Returns a modal.FunctionCall object, that can later be polled or waited for using .get(timeout=...). Conceptually similar to multiprocessing.pool.apply_async, or a Future/Promise in other contexts.

get_raw_f

def get_raw_f(self) -> Callable[..., Any]:

Return the inner Python object wrapped by this Modal Function.

get_current_stats

@live_method
def get_current_stats(self) -> FunctionStats:

Return a FunctionStats object describing the current function’s queue and runner counts.

map

@warn_if_generator_is_not_consumed(function_name="Function.map")
def map(
    self,
    *input_iterators: typing.Iterable[Any],  # one input iterator per argument in the mapped-over function/generator
    kwargs={},  # any extra keyword arguments for the function
    order_outputs: bool = True,  # return outputs in order
    return_exceptions: bool = False,  # propagate exceptions (False) or aggregate them in the results list (True)
) -> AsyncOrSyncIterable:

Parallel map over a set of inputs.

Takes one iterator argument per argument in the function being mapped over.

Example:

@app.function()
def my_func(a):
    return a ** 2


@app.local_entrypoint()
def main():
    assert list(my_func.map([1, 2, 3, 4])) == [1, 4, 9, 16]

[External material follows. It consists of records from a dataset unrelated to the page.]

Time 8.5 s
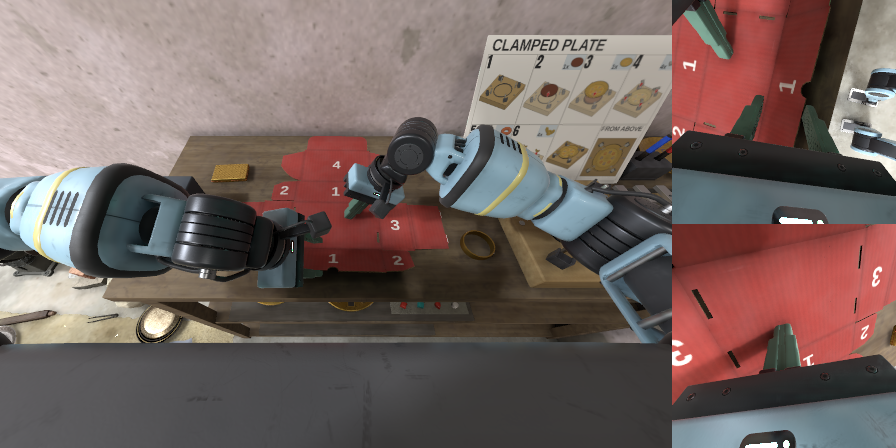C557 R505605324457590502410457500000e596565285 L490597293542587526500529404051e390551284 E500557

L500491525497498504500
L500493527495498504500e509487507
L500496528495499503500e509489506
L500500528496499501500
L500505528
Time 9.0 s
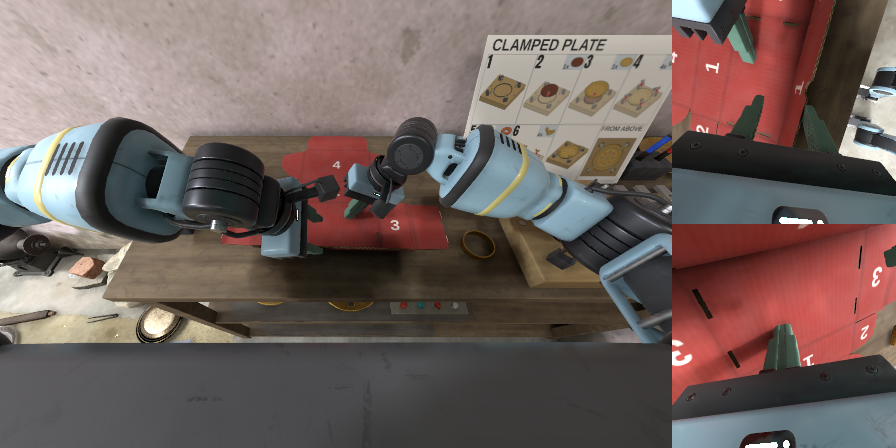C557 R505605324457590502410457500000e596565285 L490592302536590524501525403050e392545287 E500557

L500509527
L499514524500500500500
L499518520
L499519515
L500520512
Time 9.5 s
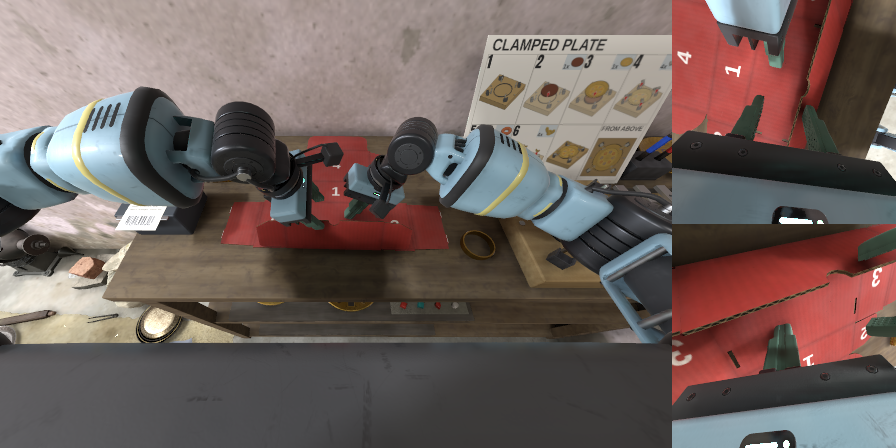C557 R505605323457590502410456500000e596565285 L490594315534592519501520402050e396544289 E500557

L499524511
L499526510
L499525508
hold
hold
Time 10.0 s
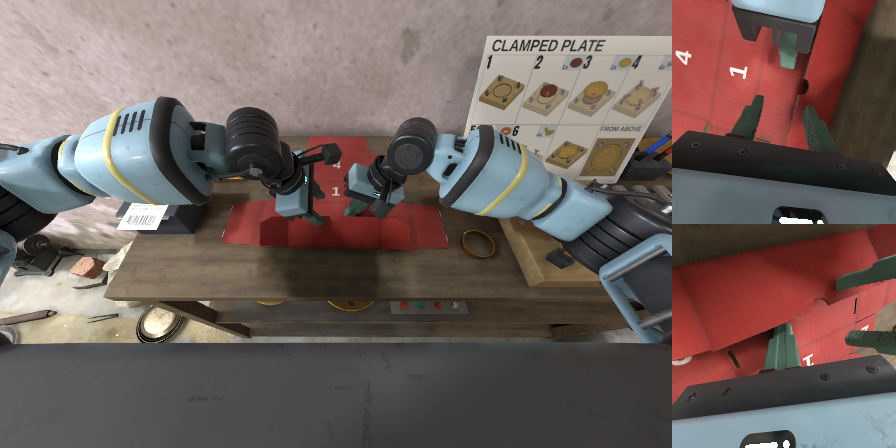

If applied to a app.function, map() returns one result per input and the output order is guaranteed to be the same as the input order. Set order_outputs=False to return results in the order that they are completed instead.

return_exceptions can be used to treat exceptions as successful results:

@app.function()
def my_func(a):
    if a == 2:
        raise Exception("ohno")
    return a ** 2


@app.local_entrypoint()
def main():
    # [0, 1, UserCodeException(Exception('ohno'))]
    print(list(my_func.map(range(3), return_exceptions=True)))

starmap

@warn_if_generator_is_not_consumed(function_name="Function.starmap.aio")
def starmap(
    self,
    input_iterator: typing.Iterable[typing.Sequence[Any]],
    *,
    kwargs={},
    order_outputs: bool = True,
    return_exceptions: bool = False,
) -> AsyncOrSyncIterable:

Like map, but spreads arguments over multiple function arguments.

Assumes every input is a sequence (e.g. a tuple).

Example:

@app.function()
def my_func(a, b):
    return a + b


@app.local_entrypoint()
def main():
    assert list(my_func.starmap([(1, 2), (3, 4)])) == [3, 7]

for_each

def for_each(self, *input_iterators, kwargs={}, ignore_exceptions: bool = False):

Execute function for all inputs, ignoring outputs. Waits for completion of the inputs.

Convenient alias for .map() in cases where the function just needs to be called. as the caller doesn’t have to consume the generator to process the inputs.

spawn_map

def spawn_map(self, *input_iterators, kwargs={}) -> None:

Spawn parallel execution over a set of inputs, exiting as soon as the inputs are created (without waiting for the map to complete).

Takes one iterator argument per argument in the function being mapped over.

Example:

@app.function()
def my_func(a):
    return a ** 2


@app.local_entrypoint()
def main():
    my_func.spawn_map([1, 2, 3, 4])

Programmatic retrieval of results will be supported in a future update.